İsveç medyasında da farklı siyasi tandanslar kelam konusu. Pekala tüm bu yayın organlarını tek bir çatı altında toplayarak aktif bir biçimde çalışmayı nasıl başarıyorsunuz? Türkiye üzere medyada kutuplaşmanın epey yüksek olduğu ülkeler açısından bu bir hayal olsa gerek.

Medya ombudsmanlığı sistemini kabul eden gazeteler, TV kanalları elbette farklı siyasi eğilimlerden geliyorlar. İçlerinden sol, sağ, komünist tandanslardan olanlar var. Lakin onları ortak bir paydada birleştiren şey, basın etiğini önemsemeleri. Bu alan, siyasetin de ötesinde ahlak, etik kurallarının ön plana geldiği ve bunlar olmazsa güzel gazeteciliğin de olmayacağı bir alan.

Münasebetiyle, bu kritik noktada tüm siyasi öncelikler, kırmızı çizgiler bir yana bırakılarak bilimsel, objektif ve herkes için genelgeçer kurallar doğrultusunda bir ortaklaşma oluyor.

Pekala Avrupa çapında öbür medya ombudsmanlarıyla sık sık istişarede bulunur musunuz?

Pandemi bizim de toplantı ritmimizi etkiledi. Lakin olağan kaidelerde İskandinav ülkelerinin medya ombudsmanlarıyla yılda bir-iki defa büyük toplantılar düzenleriz ve tecrübe alışverişinde bulunuruz. Ayrıyeten Avrupa çapındaki medya ombudsmanlarıyla da vakit zaman bir ortaya geliriz.
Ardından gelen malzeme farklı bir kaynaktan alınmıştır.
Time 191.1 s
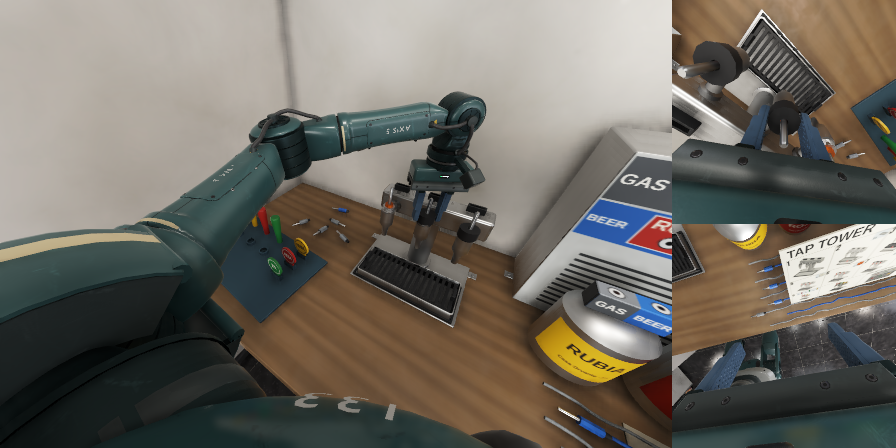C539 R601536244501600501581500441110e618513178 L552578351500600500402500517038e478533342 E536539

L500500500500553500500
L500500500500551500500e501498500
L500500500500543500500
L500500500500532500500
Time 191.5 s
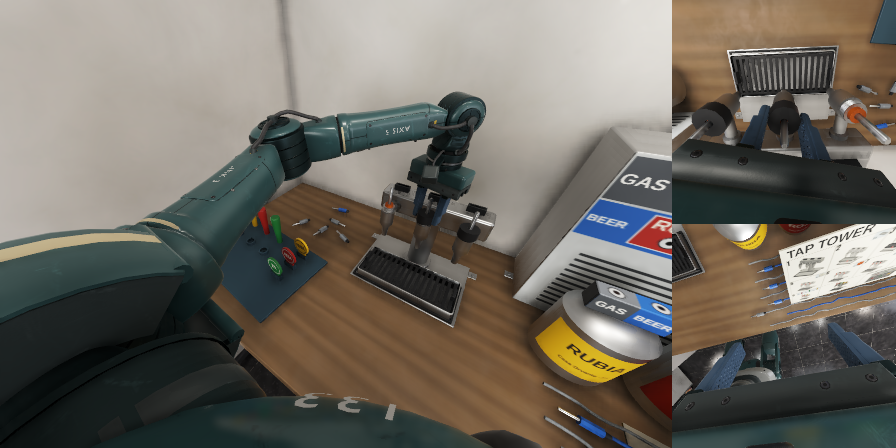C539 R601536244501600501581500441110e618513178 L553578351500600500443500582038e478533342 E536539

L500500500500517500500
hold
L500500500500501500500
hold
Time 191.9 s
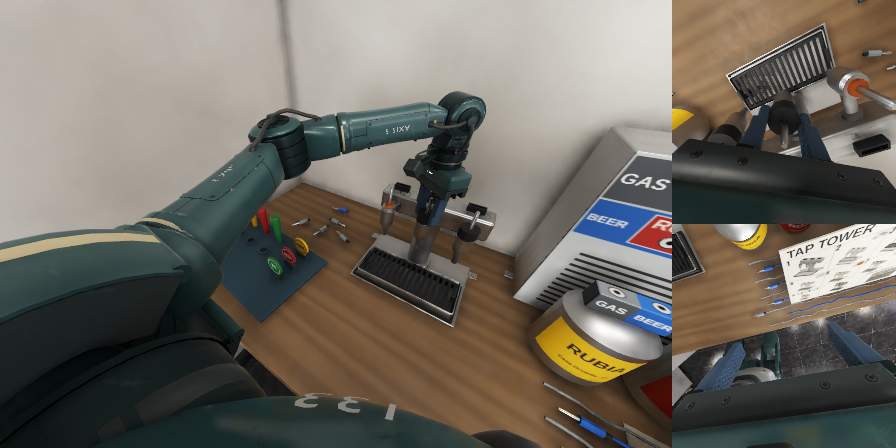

Bu aydınlatıcı bilgiler için çok teşekkürler. Son olarak, Türkiye’de medya ombudsmanlığı kurumunun tesis edilmesi durumunda meslektaşınıza vereceğiniz tavsiyeler neler olur?
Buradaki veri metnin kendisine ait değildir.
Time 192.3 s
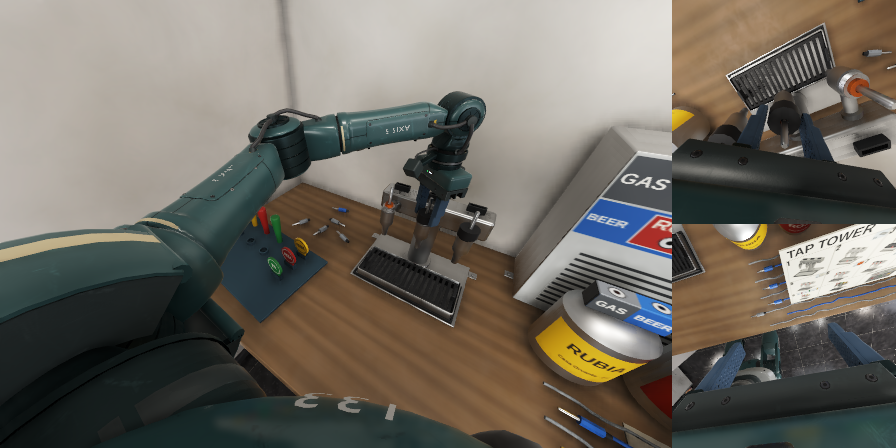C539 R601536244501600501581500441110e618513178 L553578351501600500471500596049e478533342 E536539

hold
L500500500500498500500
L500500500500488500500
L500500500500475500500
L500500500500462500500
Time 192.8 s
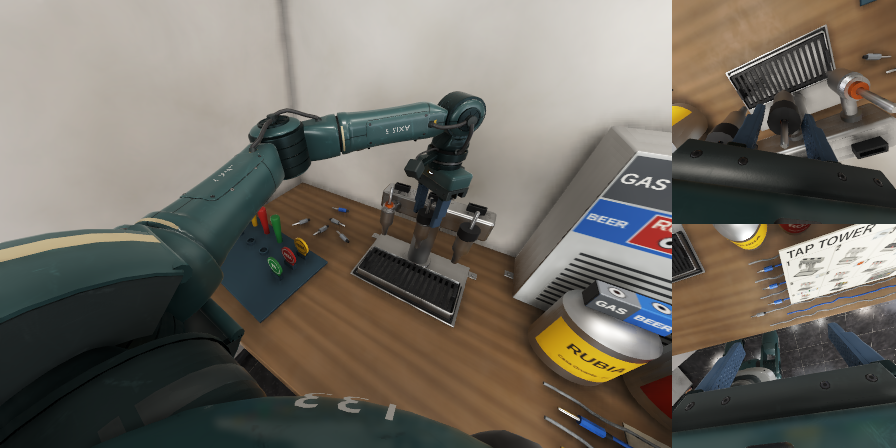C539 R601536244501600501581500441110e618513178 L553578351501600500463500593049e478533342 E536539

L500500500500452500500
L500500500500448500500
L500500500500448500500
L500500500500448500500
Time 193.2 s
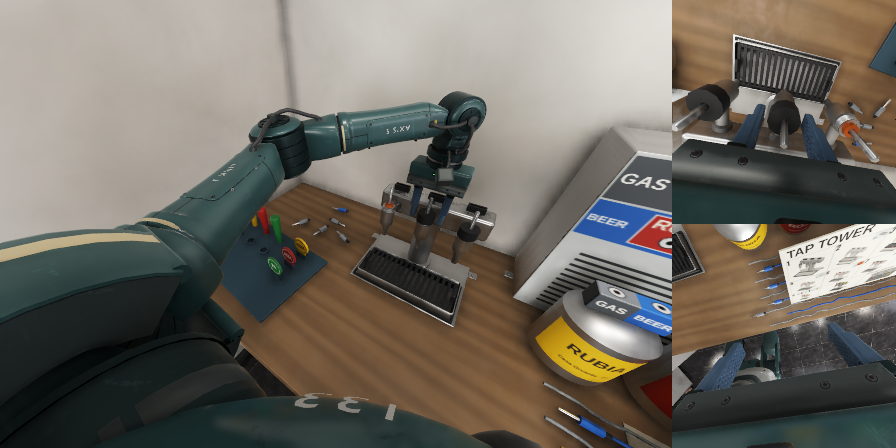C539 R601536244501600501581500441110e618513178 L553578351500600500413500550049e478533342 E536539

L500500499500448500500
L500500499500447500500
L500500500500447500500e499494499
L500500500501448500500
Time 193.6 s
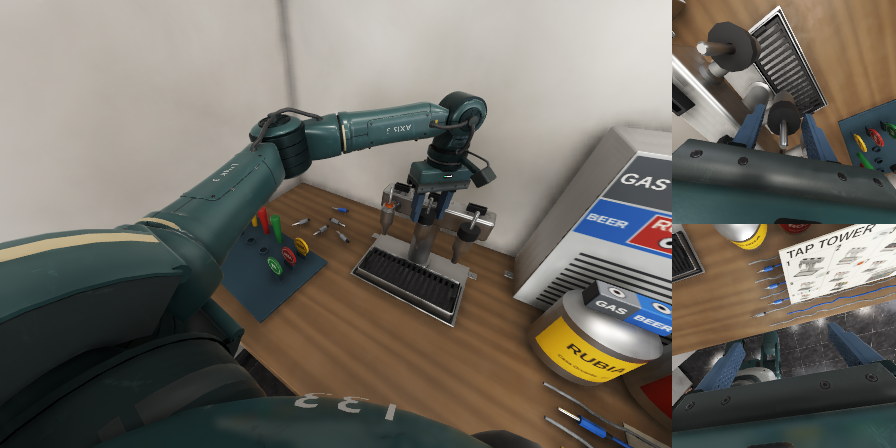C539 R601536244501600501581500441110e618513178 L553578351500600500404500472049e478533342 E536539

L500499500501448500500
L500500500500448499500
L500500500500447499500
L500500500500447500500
Elbette hiçbir kurumun problemsiz işleyişi için altın bir kural yok. Ayrıyeten her ülkenin kurumu o ülkenin özel şartlarıyla da şekilleniyor. Fakat, bizim alanımızda en kıymetli unsur, medya ombudsmanlığı havuzuna katılmak isteyen basın-yayın organlarını zorlamamak, büsbütün istekli bir halde bu uygulamaya dahil olmalarını sağlamak.

Temel maksadın basın etiğini yaygınlaştırmak ve halkı saldırgan gazetecilikten korumak olduğu bilhassa vurgulanmalı.

Bu kurumu tanıtırken yapılması gereken bir öbür kıymetli şey ise, medya ombudsmanlığının emelinin basın prensipleri ve özgür basının korunması konusunda sorumluluk üstlenmek olduğunu göstermek.

Şayet yapılacak şikayetlerde tarafsız, prensipli ve derinlikli bir soruşturma yürütülürse, kurumun da meşruiyeti ve ilgili taraflar nezdinde kabullenirlik oranı artacak.

Medya ombudsmanlığının kurulması, ilgili basın kuruluşlarının ve halkın inancını kazanması gerçek bir tanıtım ve yanlışsız bir irtibat stratejisiyle mümkün. Sanırım altın formül burada bâtın.

Kaynak: Gazeteduvar

Bir yanıt yazın

Your email address will not be published.